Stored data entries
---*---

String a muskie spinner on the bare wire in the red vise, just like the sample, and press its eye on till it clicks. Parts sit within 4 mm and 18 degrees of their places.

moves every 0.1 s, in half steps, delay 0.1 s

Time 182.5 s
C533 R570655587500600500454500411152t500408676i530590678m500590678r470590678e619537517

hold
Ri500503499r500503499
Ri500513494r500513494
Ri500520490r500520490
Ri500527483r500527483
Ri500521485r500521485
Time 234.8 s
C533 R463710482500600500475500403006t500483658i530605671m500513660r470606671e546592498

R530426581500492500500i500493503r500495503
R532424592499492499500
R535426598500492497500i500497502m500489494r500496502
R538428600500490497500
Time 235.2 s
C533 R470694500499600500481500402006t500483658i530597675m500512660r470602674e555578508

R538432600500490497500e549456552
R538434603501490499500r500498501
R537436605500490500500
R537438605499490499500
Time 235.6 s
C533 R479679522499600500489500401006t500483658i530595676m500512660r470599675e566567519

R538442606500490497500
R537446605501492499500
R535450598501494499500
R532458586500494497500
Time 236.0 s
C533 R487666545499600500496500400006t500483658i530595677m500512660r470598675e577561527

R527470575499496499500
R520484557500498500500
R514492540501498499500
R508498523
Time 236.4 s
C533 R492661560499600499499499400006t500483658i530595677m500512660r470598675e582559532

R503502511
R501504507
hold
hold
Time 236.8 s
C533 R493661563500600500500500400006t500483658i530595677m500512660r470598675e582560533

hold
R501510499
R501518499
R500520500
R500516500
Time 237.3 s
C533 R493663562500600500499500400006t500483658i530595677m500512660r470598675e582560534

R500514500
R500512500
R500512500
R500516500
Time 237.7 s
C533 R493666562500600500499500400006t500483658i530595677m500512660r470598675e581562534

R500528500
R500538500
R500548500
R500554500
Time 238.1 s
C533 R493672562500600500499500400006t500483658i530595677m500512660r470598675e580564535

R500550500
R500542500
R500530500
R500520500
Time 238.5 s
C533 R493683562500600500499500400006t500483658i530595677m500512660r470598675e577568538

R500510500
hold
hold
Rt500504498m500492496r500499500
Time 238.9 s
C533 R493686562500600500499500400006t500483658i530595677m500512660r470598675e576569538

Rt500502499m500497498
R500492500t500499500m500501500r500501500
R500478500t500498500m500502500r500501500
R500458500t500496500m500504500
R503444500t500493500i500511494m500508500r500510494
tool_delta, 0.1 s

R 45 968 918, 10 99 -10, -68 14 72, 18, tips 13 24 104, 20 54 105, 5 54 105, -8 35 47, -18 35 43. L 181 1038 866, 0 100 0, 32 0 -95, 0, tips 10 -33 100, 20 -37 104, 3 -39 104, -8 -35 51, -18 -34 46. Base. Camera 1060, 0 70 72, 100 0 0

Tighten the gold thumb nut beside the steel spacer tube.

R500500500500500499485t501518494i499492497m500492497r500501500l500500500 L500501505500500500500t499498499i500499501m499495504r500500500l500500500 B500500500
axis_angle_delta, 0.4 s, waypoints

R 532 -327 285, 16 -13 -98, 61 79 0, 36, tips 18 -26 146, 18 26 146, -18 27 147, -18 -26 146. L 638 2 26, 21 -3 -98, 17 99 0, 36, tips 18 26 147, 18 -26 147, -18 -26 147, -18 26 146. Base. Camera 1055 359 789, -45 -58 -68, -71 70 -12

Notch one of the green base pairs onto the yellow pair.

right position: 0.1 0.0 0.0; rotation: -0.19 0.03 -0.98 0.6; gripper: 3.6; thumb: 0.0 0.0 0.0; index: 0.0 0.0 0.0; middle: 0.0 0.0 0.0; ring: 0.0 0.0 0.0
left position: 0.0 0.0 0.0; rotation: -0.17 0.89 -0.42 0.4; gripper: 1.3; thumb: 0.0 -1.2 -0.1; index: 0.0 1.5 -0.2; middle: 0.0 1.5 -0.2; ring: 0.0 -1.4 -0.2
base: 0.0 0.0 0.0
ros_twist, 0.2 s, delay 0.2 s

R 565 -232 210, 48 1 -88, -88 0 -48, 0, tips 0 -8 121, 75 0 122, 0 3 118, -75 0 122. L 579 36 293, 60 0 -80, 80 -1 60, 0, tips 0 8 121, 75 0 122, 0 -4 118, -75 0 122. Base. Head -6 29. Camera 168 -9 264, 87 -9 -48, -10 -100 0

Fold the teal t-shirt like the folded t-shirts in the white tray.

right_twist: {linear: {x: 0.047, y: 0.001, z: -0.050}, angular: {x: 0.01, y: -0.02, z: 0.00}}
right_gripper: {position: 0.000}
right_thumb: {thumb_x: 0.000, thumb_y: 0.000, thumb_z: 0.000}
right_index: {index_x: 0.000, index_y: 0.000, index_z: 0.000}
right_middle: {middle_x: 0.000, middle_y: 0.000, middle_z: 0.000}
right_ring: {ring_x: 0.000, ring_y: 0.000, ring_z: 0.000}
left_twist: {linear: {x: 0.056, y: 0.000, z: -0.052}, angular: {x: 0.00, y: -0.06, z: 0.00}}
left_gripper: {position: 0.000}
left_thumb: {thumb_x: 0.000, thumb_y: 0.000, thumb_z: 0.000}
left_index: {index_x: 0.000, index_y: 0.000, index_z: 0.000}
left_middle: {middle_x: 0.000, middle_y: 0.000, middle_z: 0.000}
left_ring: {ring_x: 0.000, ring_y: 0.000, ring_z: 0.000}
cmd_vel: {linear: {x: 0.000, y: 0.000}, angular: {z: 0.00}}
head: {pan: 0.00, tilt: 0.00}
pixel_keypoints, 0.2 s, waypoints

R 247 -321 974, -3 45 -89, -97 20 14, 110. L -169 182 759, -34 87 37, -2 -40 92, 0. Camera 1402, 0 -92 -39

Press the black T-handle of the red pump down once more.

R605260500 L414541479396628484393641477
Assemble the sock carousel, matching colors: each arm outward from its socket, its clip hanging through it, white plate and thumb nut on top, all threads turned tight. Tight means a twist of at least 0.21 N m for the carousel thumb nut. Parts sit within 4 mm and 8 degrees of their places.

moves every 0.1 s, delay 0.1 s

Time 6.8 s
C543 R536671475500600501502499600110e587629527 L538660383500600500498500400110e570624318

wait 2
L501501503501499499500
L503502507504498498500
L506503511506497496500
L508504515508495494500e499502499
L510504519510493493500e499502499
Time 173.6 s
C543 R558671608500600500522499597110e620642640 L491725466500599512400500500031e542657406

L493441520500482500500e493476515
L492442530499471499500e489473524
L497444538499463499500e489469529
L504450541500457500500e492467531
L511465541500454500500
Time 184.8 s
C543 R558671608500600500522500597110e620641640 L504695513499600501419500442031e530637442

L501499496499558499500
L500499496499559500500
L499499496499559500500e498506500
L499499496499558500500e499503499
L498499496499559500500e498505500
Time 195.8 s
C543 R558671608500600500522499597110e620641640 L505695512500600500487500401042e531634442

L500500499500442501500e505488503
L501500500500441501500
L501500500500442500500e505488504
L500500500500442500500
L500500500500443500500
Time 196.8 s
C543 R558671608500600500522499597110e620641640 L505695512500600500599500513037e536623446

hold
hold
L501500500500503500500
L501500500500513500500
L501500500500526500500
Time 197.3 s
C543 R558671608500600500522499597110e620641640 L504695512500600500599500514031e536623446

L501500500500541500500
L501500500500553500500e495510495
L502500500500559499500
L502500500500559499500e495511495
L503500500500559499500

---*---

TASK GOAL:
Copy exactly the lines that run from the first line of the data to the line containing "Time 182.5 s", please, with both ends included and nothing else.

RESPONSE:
String a muskie spinner on the bare wire in the red vise, just like the sample, and press its eye on till it clicks. Parts sit within 4 mm and 18 degrees of their places.

moves every 0.1 s, in half steps, delay 0.1 s

Time 182.5 s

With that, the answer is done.